中国共産党(以下、中共)の元刑事は、偽の自白を得るためにウイグル人を拷問した様子を、自らの体験をもとに語り、新疆の強制収容所での拷問を「恐ろしい」「野蛮」と表現していた。CNNが5日に公開したインタビューである。
現在、欧州に亡命中の元中共刑事の蒋氏は、中国にいる家族を守るために本名を隠しながら、CNNの3時間に及ぶインタビューで、ウイグル人に対する組織的な拷問の実態を明らかにした。
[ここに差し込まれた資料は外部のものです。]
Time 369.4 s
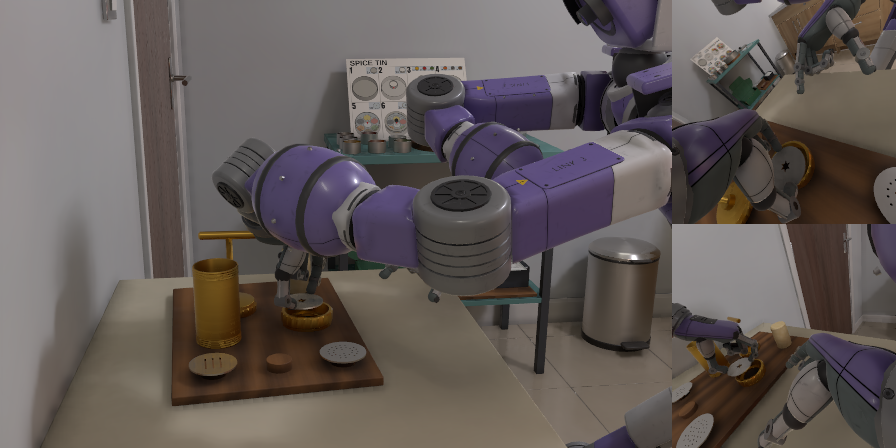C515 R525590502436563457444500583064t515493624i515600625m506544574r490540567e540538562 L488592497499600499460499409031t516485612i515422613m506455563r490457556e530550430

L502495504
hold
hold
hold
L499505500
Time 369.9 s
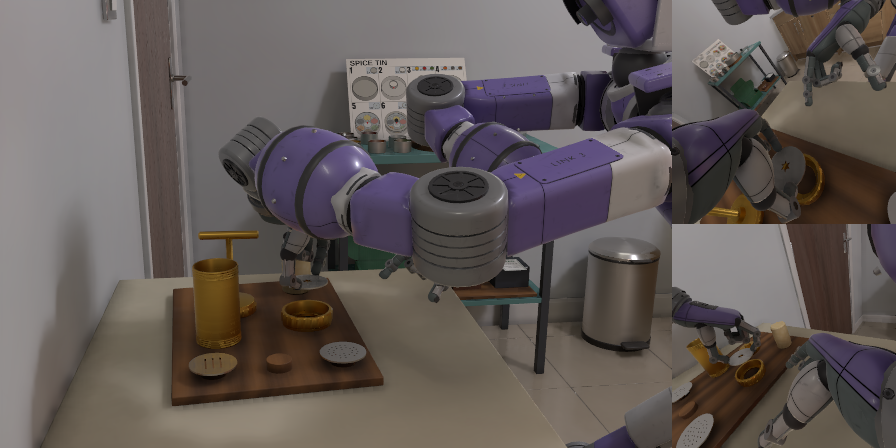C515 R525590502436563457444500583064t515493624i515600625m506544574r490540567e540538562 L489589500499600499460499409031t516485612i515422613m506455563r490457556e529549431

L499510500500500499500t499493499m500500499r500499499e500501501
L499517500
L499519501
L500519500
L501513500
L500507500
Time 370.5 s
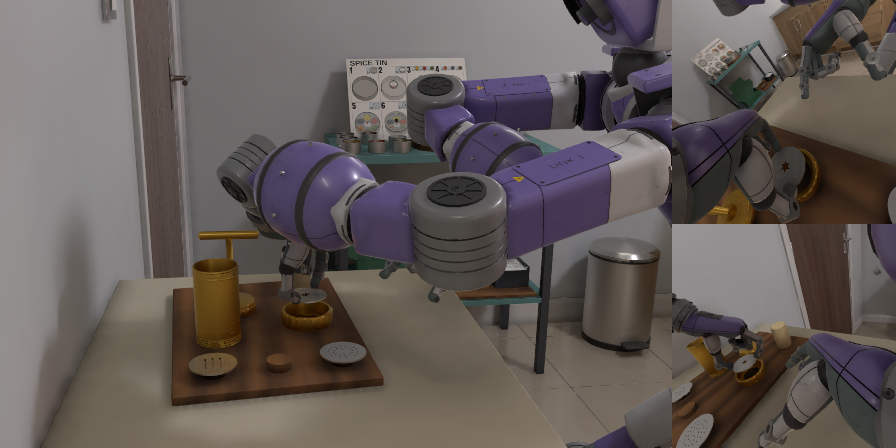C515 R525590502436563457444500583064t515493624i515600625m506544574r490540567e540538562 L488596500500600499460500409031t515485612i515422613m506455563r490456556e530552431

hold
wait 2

蒋氏は、取り締まりを命じられたとき、テロリストが逮捕されていると聞かされたことを明かした。 数百人ものライフルを持った警察官が真夜中に新疆ウイグル自治区に突入し、一軒一軒家から人々を引きずり出し、手錠や頭巾をかけ、抵抗すれば銃殺すると脅した。しかし、すぐに逮捕された彼らがただ許されない普通の日常生活を送っている一般人であることを知った。
尋問の際には、男女を問わず、たとえ14歳の子供であっても、新しい収容者はみな殴られた。拷問の内容は、受刑者を固定するための金属製や木製の「老虎凳(ラァォフゥーダァン、注)」と呼ばれる椅子に手錠をかけられるもの、天井に吊るされるもの、性的暴力、電気ショック、寒中に水を浴びせるなど多岐にわたる。収容者らは何日も寝ることを許されず、水も食べ物も与えられないことが多かった。他にも、他の囚人に男性を強姦させたり、陰部を感電させるなどの拷問があった。
CNNによると、同元刑事の証言は独自に確認できないものだが、蒋氏が明かした複数の詳しい内容は、CNNが取材した2人のウイグル人被害者の体験と一致しているという。
現在、ノルウェー在住のAyup(音訳:アユップ)氏は、「2013年8月19日、カシュガル市の拘置所で、3~4人の刑務官が十数人の囚人に私を輪姦するよう指示した」と語った。
「刑務所の看守が私に下着を脱ぐように指示を出した。男たちが(彼は)弱すぎると私を揶揄した。翌日も屈辱は続き、刑務官から『楽しんでいるか』と聞かれた。これは私の心の傷だ、一生忘れない」
オランダに在住のOmir Bekali(音訳:オミールベカリ)氏は、クラマイ市の警察署の地下室で受けた迫害を語った。「彼らは私を老虎凳に座らせたり、吊るしたりして、木の松明や鉄の鞭で太ももと臀部を殴った。警察からテロ支援の自白を強要され、このような日々を収容所で8ヶ月間過ごした。最初に足に鎖をつけられたとき、地獄のような拷問が始まるとすぐに分かった。収容者たちの手足には重い鎖が付けられていて、腰を上げることができず、眠る時もそうだった」
米国務省の推計によると、2017年以降、新疆ウイグル自治区の収容所に収容されているウイグル人やその他の少数民族は200万人にも上る。米国やカナダなど多くの国は、中共が新疆でジェノサイド(大量虐殺)を行ったと宣言している。しかし、中共当局はそれを否定している。
注:老虎凳(ラァォフゥーダァン)、中国共産党の拷問。刑具の一種、細長い腰掛けに両足を伸ばして座らせ、膝を縄で固く縛りつけてから、足首の下にレンガを積んでいく。レンガが増すことにより苦痛が酷くなる。